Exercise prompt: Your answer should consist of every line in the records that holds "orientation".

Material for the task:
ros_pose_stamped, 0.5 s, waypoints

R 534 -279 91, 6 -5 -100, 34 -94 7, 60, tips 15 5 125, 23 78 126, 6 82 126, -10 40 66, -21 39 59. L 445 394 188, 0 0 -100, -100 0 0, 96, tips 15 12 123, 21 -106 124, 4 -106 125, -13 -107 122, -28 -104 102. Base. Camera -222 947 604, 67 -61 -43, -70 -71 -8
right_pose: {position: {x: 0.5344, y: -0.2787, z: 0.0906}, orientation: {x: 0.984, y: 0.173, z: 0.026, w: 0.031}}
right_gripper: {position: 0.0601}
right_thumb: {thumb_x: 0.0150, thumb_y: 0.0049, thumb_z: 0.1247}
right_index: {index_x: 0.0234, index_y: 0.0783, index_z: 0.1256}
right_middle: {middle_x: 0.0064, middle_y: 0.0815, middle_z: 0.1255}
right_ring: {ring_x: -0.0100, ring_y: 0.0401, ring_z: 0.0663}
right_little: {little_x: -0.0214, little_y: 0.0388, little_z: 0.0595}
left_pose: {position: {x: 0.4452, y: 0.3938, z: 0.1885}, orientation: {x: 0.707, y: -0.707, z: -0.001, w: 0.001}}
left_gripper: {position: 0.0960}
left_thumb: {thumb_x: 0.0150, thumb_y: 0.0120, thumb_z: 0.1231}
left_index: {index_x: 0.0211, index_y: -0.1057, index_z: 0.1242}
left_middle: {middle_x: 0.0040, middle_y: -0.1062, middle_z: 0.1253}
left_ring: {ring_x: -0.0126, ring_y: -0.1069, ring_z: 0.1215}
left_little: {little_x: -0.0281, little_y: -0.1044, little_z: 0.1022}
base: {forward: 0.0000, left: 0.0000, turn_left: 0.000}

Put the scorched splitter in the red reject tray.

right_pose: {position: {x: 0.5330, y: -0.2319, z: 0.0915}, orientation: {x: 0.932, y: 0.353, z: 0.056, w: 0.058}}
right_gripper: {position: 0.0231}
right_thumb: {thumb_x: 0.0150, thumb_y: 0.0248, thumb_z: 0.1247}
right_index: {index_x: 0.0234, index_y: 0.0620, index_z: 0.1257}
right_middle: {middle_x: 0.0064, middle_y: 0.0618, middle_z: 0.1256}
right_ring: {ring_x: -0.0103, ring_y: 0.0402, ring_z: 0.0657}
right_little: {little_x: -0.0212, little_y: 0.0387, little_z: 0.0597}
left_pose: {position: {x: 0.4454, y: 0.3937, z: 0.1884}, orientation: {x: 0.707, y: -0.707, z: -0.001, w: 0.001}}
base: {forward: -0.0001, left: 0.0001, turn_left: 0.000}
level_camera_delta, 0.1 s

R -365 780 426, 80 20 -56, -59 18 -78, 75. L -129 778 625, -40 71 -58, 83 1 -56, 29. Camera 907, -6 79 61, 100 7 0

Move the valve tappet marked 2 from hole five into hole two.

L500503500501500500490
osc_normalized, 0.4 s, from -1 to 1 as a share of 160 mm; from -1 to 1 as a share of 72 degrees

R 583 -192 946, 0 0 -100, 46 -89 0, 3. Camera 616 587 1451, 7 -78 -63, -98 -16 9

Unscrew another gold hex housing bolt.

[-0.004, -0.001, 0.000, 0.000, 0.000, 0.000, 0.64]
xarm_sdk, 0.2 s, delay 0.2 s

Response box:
right_pose: {position: {x: 0.5344, y: -0.2787, z: 0.0906}, orientation: {x: 0.984, y: 0.173, z: 0.026, w: 0.031}}
left_pose: {position: {x: 0.4452, y: 0.3938, z: 0.1885}, orientation: {x: 0.707, y: -0.707, z: -0.001, w: 0.001}}
right_pose: {position: {x: 0.5330, y: -0.2319, z: 0.0915}, orientation: {x: 0.932, y: 0.353, z: 0.056, w: 0.058}}
left_pose: {position: {x: 0.4454, y: 0.3937, z: 0.1884}, orientation: {x: 0.707, y: -0.707, z: -0.001, w: 0.001}}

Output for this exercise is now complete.